Manejo integrado de pragas rurais

manejo integrado de pragas

Desde os tempos bíblicos, as pragas e vetores assolam o campo, causando bilhões de dólares em prejuízos ao redor do mundo todos os anos. Por isso, o manejo integrado de pragas rurais é essencial para os agricultores manterem suas plantações seguras e protegidas.

Por esse motivo, é necessário conhecer as principais pragas agrícolas e os melhores jeitos de realizar o manejo integrado de maneira assertiva, minimizando os danos e conquistando os resultados esperados.

Continue a leitura e confira o artigo completo sobre manejo integrado de pragas rurais que preparamos para você.

O que é e como funciona o manejo integrado de pragas?

Entende-se por manejo integrado de pragas a prática de combinar ações distintas de manejo para controlar e eliminar infestações diversas.

A prática é indicada porque, ao associar mais de um método de controle, é possível garantir melhores resultados, visto que um tipo de manejo pode complementar outros e, assim, abranger mais frentes, sendo mais eficaz.

A fim de que resultados satisfatórios sejam alcançados, pode-se combinar duas ou mais modalidades de controles de pragas, como controles químicos, físicos, biológicos e educacionais.

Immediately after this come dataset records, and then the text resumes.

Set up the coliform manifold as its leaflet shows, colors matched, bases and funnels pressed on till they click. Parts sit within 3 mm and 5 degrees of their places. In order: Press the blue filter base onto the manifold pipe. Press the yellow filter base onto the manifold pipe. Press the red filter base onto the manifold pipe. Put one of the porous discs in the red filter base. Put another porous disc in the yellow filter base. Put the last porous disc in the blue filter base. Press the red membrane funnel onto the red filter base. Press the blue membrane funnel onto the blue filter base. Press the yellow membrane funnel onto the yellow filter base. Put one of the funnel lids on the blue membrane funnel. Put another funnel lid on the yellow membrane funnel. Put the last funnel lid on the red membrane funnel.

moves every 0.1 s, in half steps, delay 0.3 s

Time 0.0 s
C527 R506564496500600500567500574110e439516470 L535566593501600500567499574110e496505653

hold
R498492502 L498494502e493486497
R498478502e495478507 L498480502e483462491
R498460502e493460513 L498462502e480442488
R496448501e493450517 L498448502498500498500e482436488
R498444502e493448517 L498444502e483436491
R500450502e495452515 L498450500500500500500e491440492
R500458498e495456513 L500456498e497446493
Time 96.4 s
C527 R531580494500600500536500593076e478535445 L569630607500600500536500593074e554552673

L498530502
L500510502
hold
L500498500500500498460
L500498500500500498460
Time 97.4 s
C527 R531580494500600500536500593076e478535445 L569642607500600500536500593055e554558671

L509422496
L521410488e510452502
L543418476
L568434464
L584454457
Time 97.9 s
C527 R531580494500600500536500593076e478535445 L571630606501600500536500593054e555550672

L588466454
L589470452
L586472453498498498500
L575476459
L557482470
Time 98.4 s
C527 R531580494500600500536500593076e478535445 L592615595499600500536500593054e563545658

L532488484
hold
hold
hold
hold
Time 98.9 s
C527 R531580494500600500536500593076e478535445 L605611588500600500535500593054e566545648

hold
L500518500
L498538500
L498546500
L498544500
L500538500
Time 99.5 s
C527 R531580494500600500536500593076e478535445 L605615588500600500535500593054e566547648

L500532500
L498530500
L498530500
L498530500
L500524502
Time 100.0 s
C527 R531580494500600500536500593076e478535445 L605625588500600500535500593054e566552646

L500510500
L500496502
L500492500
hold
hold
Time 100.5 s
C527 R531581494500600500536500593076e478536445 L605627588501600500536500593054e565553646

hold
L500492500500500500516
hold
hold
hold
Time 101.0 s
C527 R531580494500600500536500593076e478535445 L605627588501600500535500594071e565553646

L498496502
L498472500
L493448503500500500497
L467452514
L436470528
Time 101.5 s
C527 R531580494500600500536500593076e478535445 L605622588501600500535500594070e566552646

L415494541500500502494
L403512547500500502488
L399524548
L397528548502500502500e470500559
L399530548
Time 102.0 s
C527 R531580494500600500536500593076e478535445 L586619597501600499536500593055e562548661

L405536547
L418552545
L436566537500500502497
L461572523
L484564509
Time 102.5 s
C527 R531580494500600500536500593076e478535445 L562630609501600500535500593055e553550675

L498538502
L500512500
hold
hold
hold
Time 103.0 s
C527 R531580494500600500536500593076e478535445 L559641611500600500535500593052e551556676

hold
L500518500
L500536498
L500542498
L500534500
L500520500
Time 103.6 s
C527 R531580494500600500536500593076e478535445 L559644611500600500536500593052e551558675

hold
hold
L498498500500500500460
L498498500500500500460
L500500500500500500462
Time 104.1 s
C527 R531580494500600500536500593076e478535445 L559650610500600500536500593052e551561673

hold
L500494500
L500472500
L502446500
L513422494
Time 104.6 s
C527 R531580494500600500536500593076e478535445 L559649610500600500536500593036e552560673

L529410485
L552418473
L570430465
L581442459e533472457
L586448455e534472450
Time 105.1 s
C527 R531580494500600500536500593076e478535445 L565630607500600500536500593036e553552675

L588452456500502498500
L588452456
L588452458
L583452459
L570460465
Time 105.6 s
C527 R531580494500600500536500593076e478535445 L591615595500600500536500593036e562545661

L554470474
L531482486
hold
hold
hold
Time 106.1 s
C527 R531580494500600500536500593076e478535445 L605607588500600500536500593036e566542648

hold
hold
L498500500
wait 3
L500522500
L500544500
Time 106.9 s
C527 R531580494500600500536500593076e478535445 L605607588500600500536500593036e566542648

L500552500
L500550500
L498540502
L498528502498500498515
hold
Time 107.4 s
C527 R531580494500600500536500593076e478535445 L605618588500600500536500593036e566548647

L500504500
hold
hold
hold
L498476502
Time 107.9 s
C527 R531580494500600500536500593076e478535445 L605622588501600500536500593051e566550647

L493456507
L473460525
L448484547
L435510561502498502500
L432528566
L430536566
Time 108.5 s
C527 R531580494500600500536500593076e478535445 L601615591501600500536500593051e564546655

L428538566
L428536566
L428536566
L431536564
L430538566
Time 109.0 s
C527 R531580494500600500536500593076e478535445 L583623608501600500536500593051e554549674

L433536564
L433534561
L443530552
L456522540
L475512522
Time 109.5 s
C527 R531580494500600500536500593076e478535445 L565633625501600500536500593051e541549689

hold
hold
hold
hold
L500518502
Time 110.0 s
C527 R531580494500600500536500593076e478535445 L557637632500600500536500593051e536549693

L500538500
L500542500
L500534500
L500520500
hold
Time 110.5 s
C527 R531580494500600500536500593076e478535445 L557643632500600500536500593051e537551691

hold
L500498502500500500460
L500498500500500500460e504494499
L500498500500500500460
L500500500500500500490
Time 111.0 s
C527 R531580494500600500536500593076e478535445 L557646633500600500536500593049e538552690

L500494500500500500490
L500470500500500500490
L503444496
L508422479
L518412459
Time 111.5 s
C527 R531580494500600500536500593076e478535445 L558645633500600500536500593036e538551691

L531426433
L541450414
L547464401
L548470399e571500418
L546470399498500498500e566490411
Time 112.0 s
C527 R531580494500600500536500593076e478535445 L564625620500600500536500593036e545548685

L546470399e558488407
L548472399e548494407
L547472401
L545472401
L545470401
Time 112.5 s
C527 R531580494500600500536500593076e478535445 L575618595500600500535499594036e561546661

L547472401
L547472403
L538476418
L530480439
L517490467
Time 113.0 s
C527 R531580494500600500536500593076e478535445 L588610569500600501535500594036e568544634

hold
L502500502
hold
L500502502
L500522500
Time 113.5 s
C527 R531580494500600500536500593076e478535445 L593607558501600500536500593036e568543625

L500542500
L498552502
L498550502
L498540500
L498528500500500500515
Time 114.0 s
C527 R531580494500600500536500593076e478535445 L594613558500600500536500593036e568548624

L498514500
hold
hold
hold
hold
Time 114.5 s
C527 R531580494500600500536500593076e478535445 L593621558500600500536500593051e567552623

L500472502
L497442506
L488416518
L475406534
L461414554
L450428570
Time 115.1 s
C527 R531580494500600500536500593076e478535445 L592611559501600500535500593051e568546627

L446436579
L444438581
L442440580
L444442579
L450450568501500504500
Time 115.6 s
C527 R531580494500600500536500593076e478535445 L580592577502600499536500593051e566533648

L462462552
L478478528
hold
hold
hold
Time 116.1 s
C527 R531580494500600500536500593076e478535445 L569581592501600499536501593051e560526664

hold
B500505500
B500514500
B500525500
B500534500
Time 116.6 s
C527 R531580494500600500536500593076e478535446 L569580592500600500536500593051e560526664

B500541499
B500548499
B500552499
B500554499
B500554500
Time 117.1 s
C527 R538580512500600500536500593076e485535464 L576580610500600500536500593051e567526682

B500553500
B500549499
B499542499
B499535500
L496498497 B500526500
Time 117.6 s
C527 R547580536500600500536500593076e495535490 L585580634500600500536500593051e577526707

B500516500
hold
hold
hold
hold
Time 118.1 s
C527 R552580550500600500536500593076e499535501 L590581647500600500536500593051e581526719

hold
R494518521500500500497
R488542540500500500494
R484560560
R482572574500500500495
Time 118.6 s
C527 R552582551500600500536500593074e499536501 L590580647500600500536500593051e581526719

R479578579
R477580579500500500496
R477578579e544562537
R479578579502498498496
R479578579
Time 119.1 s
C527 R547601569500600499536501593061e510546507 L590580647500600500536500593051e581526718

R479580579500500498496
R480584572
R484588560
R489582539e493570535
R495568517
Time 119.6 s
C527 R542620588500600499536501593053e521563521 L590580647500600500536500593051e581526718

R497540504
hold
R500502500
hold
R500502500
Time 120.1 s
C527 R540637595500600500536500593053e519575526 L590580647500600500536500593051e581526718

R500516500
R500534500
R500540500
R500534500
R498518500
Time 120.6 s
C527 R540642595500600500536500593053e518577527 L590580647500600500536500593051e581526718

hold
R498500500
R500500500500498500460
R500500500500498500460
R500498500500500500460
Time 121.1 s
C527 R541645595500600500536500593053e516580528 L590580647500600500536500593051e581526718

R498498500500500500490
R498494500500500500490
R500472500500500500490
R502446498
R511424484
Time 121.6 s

Para tanto, primeiramente é preciso identificar qual é o tipo de praga causadora da infestação e a extensão da área comprometida e, a partir dessas informações, determinar quais tipos de manejo são mais indicados para o caso em questão.

Dessa forma, o manejo integrado de pragas pode ser aplicado com mais objetividade, proporcionando os resultados esperados.

Quais são as principais pragas rurais?

Em primeiro lugar, é preciso ressaltar que as pragas rurais são extremamente diversas e bastante comuns no Brasil, onde a grande quantidade de áreas destinadas à agricultura, a diversidade de cultivos e o clima propício favorecem seus aparecimento e desenvolvimento.

E, ao contrário do que muitos pensam, as pragas agrícolas não englobam apenas insetos, embora eles sejam o gênero mais recorrente, mas também incluem outros tipos de pequenos animais, plantas, fungos, bactérias, entre outros.

Ainda é preciso destacar que apenas o aparecimento desses seres capazes de causar danos não significa que a plantação ou criação está sendo afetada por uma infestação. Para ser considerada uma praga, é preciso que haja comprometimento considerável da área cultivada ou do gado, rebanho etc.

De acordo com a plataforma AgroSaber, iniciativa conjunta entre a Associação Brasileira de Produtores de Algodão (Abrapa) e a Associação Matrogrossense dos Produtores de Algodão (Ampa), as principais pragas rurais encontradas no Brasil são:

  • Lagarta-da-espiga do milho;
  • Corós;
  • Pulgão;
  • Caruru-palmeri;
  • Ferrugem asiática da soja;
  • Mosca branca;
  • Bicudo do algodoeiro;
  • Larva-minadora;
  • Cigarrinha verde.

Elas atacam as mais diversas culturas, como milho, soja, trigo, cana-de-açúcar, algodão, feijão, sorgo, além de frutas, legumes, verduras e causam inúmeros prejuízos nos cultivos.

Como realizar o manejo integrado de pragas no meio rural?

Utilizar mais de uma metodologia no manejo das pragas rurais pode ser a diferença entre ter poucos prejuízos e ter perdas imensas.

Entre os tipos de controles, o educacional que, no meio agrícola, consiste em orientar produtores rurais sobre práticas eficazes de prevenção de infestações, deve ser aplicado sempre que possível, pois como diz o ditado popular “prevenir é melhor que remediar”.

Combinado ao controle educacional, é possível aplicar, por exemplo, o controle biológico que utiliza inimigos naturais das pragas agrícolas para eliminar as infestações. Esses agentes não causam danos nem à natureza nem à saúde das pessoas e, no Brasil, a Embrapa é referência nesse tipo de manejo de pragas.

Outra forma de controle que pode ser utilizada é o controle químico que, através do uso de defensivos, é capaz de erradicar os mais variados tipos de pragas rurais.

Ainda é possível fazer uso do controle físico que, como o nome sugere, compreende a realização do manejo com medidas físicas, como queimadas, por exemplo.

É essencial ressaltar que é necessário profundo conhecimento em relação às pragas, às culturas e aos tipos de controles, para que o manejo integrado de pragas seja eficiente e não prejudique os cultivos, o meio ambiente e a saúde coletiva.